Faith and Public Service

While some Christian communities practice separation from public life, including refusing to vote or serve in the military and other coercive forces, for the most part Christians down through the centuries have made their peace with citizenship in what Augustine referred to as the "City of Man." We live, Augustine and others who followed him, with a foot in each realm, with duties to both.

While I have argued strongly that our ultimate allegiance must be to God (as laid out in the Lord's Prayer), and that this allegiance should guide the way we live in society, I also believe it is important for people of faith to engage the public square. It is my belief that we have duties as citizens of both realms, which I believe emerge from the two great commandments. We are to love God, but also love our neighbors. To be a neighbor is to show mercy toward the other (Luke 10:25-37). 

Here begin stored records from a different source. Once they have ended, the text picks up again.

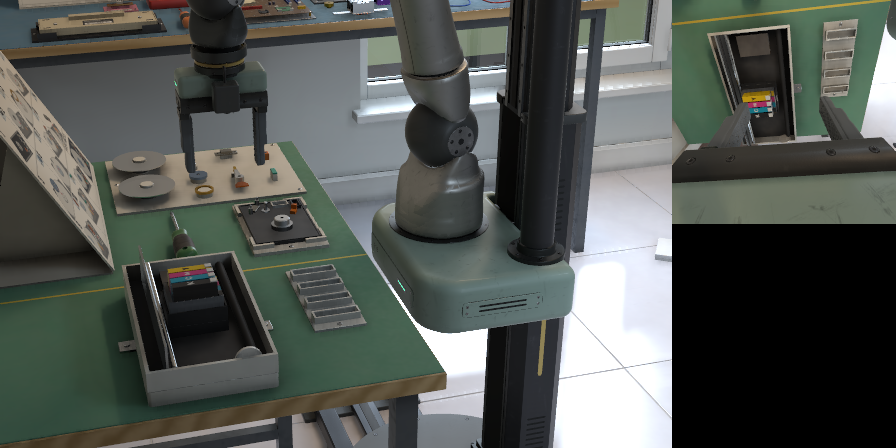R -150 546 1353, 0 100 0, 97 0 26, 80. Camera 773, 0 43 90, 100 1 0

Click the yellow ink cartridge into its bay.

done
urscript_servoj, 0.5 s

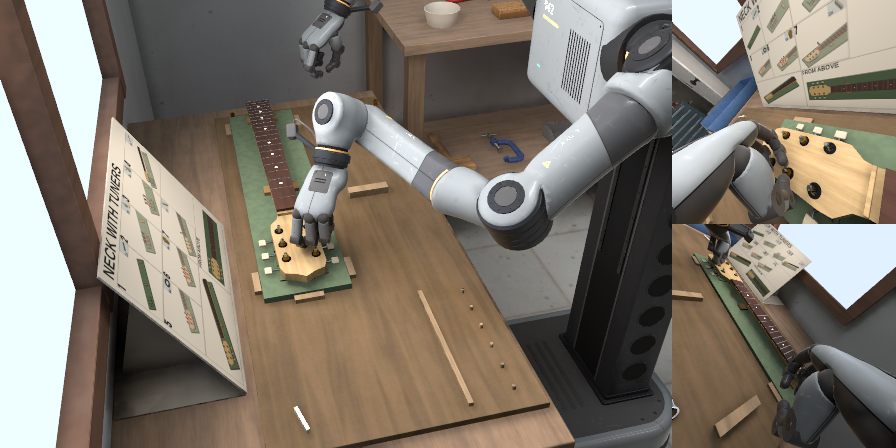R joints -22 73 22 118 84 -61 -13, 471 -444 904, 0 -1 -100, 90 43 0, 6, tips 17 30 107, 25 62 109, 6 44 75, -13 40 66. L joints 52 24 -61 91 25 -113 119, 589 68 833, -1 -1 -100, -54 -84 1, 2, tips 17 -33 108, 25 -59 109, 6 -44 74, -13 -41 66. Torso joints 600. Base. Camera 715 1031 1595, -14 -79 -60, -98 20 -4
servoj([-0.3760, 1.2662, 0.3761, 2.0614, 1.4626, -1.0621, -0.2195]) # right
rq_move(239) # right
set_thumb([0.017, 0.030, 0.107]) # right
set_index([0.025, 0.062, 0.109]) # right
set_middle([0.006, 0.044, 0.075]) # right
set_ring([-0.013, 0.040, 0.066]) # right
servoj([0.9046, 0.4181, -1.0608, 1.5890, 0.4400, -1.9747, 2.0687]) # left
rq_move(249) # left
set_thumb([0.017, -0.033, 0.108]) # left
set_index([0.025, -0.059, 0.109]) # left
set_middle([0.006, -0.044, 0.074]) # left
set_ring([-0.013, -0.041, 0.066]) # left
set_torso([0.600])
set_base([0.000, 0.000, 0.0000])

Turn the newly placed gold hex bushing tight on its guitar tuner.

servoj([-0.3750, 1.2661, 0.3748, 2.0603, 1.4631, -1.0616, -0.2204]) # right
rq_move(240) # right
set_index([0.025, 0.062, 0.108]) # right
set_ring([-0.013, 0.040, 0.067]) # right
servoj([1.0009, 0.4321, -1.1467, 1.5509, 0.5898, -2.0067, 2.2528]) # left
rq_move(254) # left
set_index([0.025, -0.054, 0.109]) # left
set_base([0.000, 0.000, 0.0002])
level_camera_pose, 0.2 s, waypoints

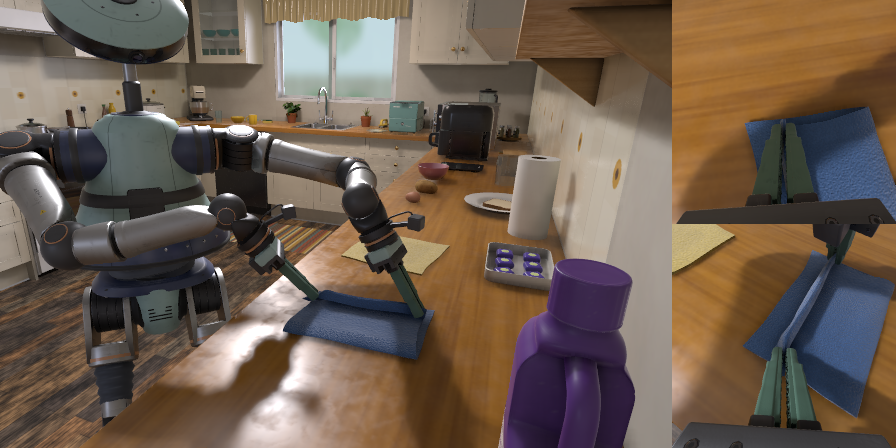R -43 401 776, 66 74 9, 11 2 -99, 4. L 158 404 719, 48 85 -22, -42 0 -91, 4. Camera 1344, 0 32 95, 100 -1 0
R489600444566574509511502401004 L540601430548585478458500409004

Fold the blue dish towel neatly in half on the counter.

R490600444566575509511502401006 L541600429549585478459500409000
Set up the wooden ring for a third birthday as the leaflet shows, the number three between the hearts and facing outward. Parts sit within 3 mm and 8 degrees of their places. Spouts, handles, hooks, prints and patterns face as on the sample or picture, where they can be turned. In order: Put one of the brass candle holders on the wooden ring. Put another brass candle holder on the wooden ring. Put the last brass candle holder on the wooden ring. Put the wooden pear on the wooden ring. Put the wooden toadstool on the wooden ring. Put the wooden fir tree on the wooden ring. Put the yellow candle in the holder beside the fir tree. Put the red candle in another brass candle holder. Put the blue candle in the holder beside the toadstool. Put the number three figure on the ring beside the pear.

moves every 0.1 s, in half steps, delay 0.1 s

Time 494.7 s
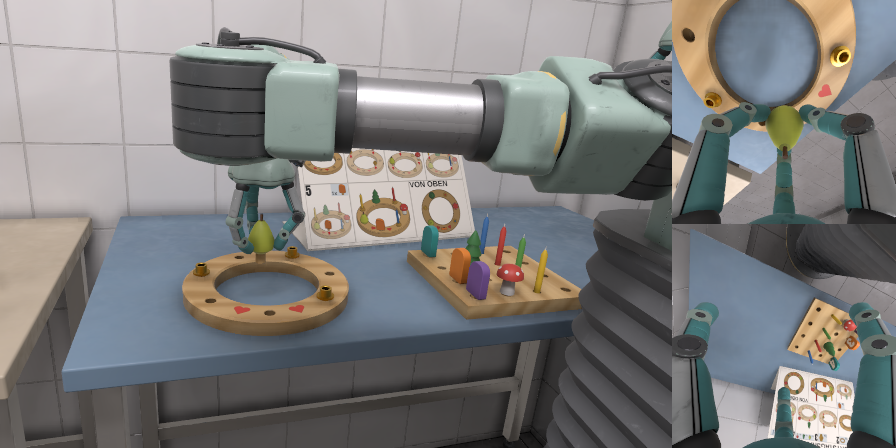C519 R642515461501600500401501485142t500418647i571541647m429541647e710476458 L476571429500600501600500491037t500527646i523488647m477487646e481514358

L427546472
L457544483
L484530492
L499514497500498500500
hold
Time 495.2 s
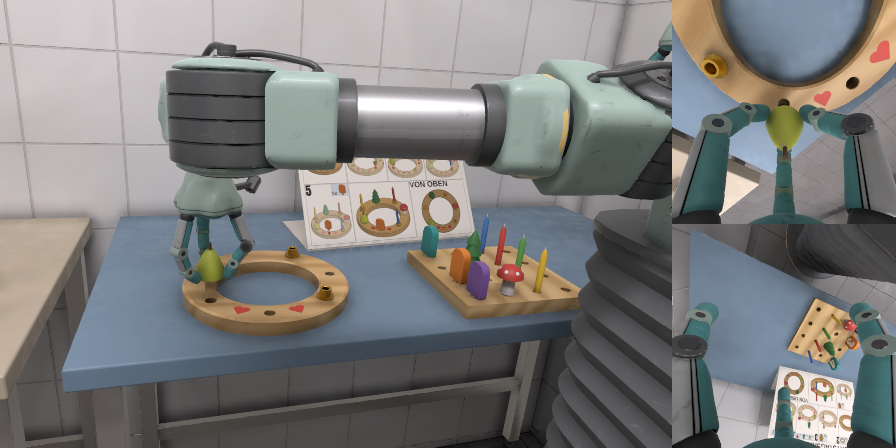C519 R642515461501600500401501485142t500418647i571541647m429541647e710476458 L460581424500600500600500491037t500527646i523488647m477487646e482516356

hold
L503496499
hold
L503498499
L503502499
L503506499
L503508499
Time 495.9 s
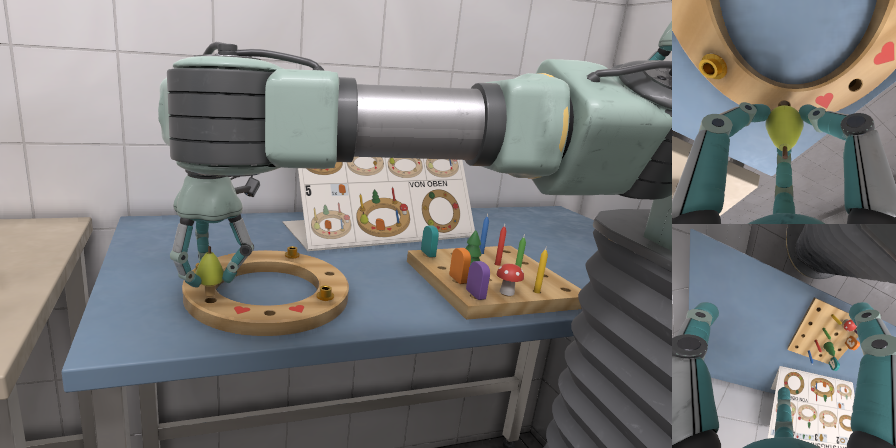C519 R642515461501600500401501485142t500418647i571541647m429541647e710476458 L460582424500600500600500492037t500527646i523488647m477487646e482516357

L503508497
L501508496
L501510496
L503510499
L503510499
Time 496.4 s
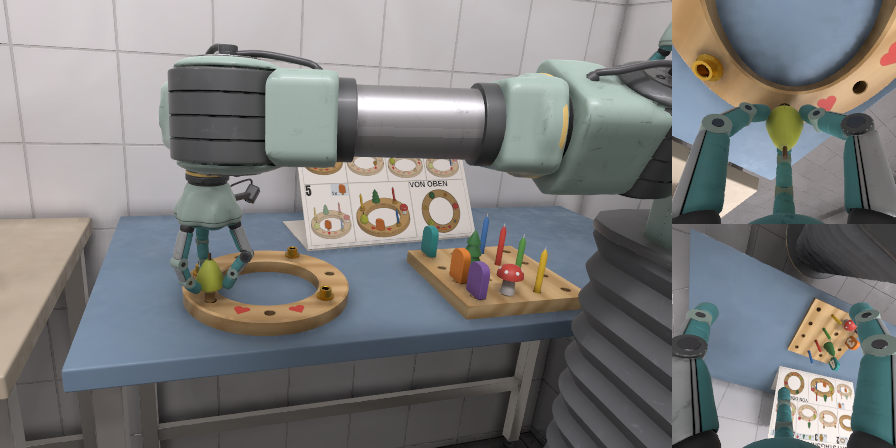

I have tried to be involved a variety of ways in contributing to the betterment of society. I do so motivated by my faith. I have been involved, for instance,  in community organizing efforts (though I'm taking a break from active participation at this moment).  As an expression of this commitment I've taken on a new responsibility. I have been appointed and cleared to be a chaplain for the Troy Police Department. I know have my ID and my badge. Yes, I have a badge. It looks like any police badge, except it says Police Chaplain. I am not allowed to arrest anyone!

I am taking on this new role for a couple of reasons, but mostly because I see it as a way of serving my community using the gifts and calling provided to me by the Spirit. It is not easy being a police officer, even in a rather safe suburban community like Troy. Some feel called to the work, which can go unappreciated. It's a bit like being a teacher. We want good teachers, but we're not sure we want to pay them commensurate to what we want from them (being a public school teacher is another important area of public service).  The reason for doing this kind of work is not to proselytize, but to give care and support to others, especially those in need. It also allows me the opportunity to be a bridge where possible with the faith communities (drawing especially on my interfaith work).

I'm looking forward to with the officers and staff, along with service to the broader community. One duty to which I may be called is to accompany an officer delivering a death notice to a family. I may be called out to assist in ministering to people in a serious accident or tragic event. I don't know where this will lead, but for me it is a way of living out my faith in service to my neighbor. That is, showing mercy to the other.  With that I'll invite you to pray for me and those called to protect and serve the populace.